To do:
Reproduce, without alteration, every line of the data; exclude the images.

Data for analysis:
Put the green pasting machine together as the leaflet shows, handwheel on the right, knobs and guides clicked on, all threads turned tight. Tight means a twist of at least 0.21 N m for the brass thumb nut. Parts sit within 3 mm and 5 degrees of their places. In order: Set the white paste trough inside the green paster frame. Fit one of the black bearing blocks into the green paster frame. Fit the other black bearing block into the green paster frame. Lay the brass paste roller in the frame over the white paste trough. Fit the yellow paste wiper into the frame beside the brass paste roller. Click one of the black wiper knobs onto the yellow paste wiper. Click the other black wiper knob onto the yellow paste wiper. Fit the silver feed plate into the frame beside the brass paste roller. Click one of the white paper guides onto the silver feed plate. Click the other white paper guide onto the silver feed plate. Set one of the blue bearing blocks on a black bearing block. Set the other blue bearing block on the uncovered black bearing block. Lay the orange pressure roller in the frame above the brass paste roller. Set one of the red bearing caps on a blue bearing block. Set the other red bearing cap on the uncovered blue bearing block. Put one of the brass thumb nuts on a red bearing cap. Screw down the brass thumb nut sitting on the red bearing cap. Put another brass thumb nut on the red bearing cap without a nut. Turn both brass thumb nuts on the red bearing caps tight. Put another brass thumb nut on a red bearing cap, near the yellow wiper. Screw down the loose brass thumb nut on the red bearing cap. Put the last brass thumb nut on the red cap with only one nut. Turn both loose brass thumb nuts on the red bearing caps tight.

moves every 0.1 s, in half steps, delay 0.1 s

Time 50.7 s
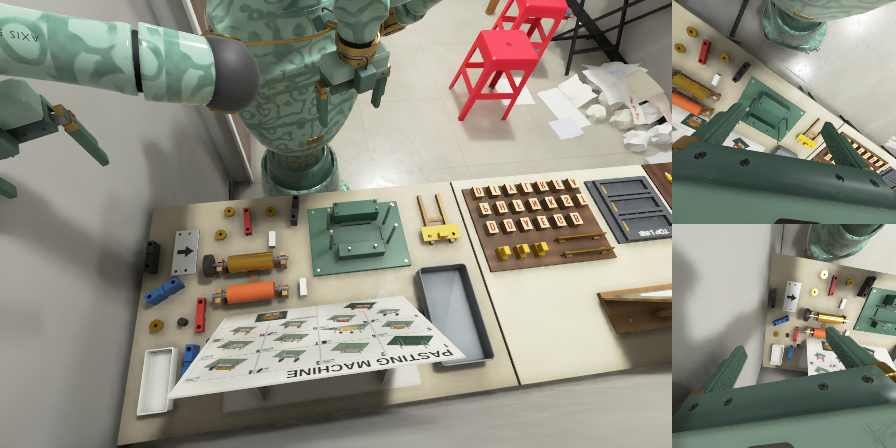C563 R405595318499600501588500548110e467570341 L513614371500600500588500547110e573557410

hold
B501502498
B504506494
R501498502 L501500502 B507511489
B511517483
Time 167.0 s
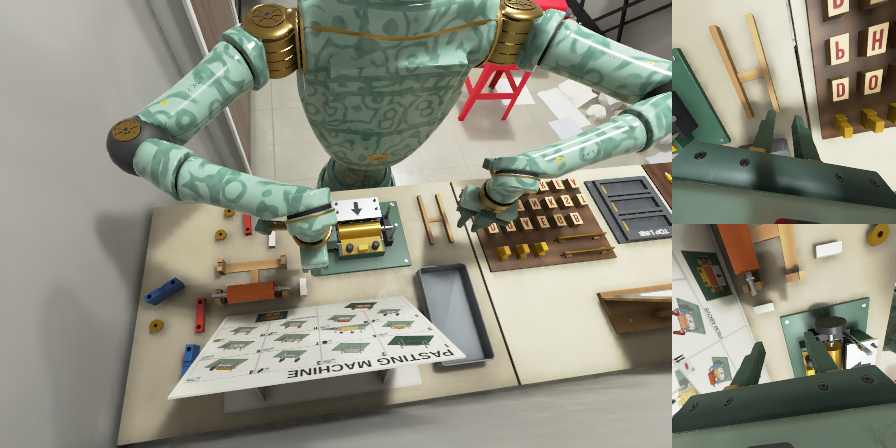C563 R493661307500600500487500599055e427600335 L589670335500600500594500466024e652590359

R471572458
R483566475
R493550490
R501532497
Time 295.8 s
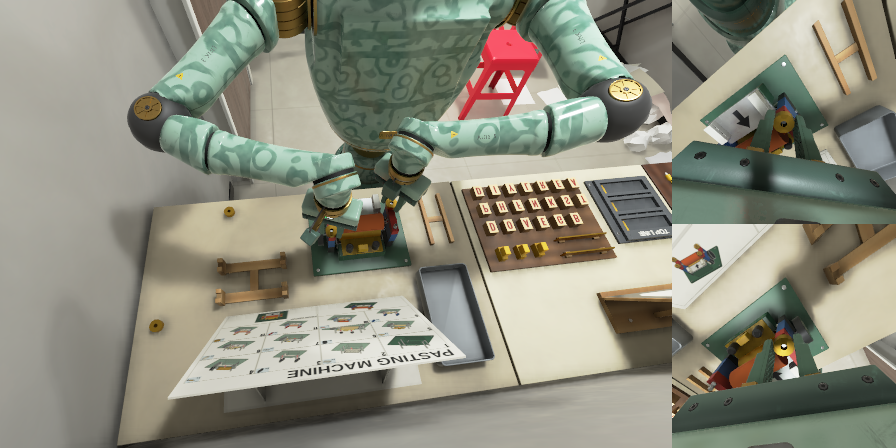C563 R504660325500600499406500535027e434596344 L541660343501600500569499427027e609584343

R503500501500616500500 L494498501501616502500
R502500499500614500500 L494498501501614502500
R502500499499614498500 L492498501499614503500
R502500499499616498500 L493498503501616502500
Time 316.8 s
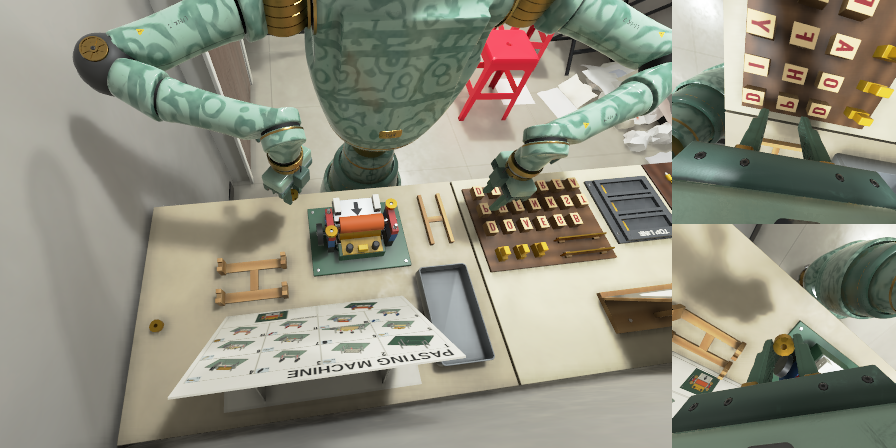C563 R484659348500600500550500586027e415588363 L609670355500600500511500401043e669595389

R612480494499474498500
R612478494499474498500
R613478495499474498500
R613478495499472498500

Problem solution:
Put the green pasting machine together as the leaflet shows, handwheel on the right, knobs and guides clicked on, all threads turned tight. Tight means a twist of at least 0.21 N m for the brass thumb nut. Parts sit within 3 mm and 5 degrees of their places. In order: Set the white paste trough inside the green paster frame. Fit one of the black bearing blocks into the green paster frame. Fit the other black bearing block into the green paster frame. Lay the brass paste roller in the frame over the white paste trough. Fit the yellow paste wiper into the frame beside the brass paste roller. Click one of the black wiper knobs onto the yellow paste wiper. Click the other black wiper knob onto the yellow paste wiper. Fit the silver feed plate into the frame beside the brass paste roller. Click one of the white paper guides onto the silver feed plate. Click the other white paper guide onto the silver feed plate. Set one of the blue bearing blocks on a black bearing block. Set the other blue bearing block on the uncovered black bearing block. Lay the orange pressure roller in the frame above the brass paste roller. Set one of the red bearing caps on a blue bearing block. Set the other red bearing cap on the uncovered blue bearing block. Put one of the brass thumb nuts on a red bearing cap. Screw down the brass thumb nut sitting on the red bearing cap. Put another brass thumb nut on the red bearing cap without a nut. Turn both brass thumb nuts on the red bearing caps tight. Put another brass thumb nut on a red bearing cap, near the yellow wiper. Screw down the loose brass thumb nut on the red bearing cap. Put the last brass thumb nut on the red cap with only one nut. Turn both loose brass thumb nuts on the red bearing caps tight.

moves every 0.1 s, in half steps, delay 0.1 s

Time 50.7 s
C563 R405595318499600501588500548110e467570341 L513614371500600500588500547110e573557410

hold
B501502498
B504506494
R501498502 L501500502 B507511489
B511517483
Time 167.0 s
C563 R493661307500600500487500599055e427600335 L589670335500600500594500466024e652590359

R471572458
R483566475
R493550490
R501532497
Time 295.8 s
C563 R504660325500600499406500535027e434596344 L541660343501600500569499427027e609584343

R503500501500616500500 L494498501501616502500
R502500499500614500500 L494498501501614502500
R502500499499614498500 L492498501499614503500
R502500499499616498500 L493498503501616502500
Time 316.8 s
C563 R484659348500600500550500586027e415588363 L609670355500600500511500401043e669595389

R612480494499474498500
R612478494499474498500
R613478495499474498500
R613478495499472498500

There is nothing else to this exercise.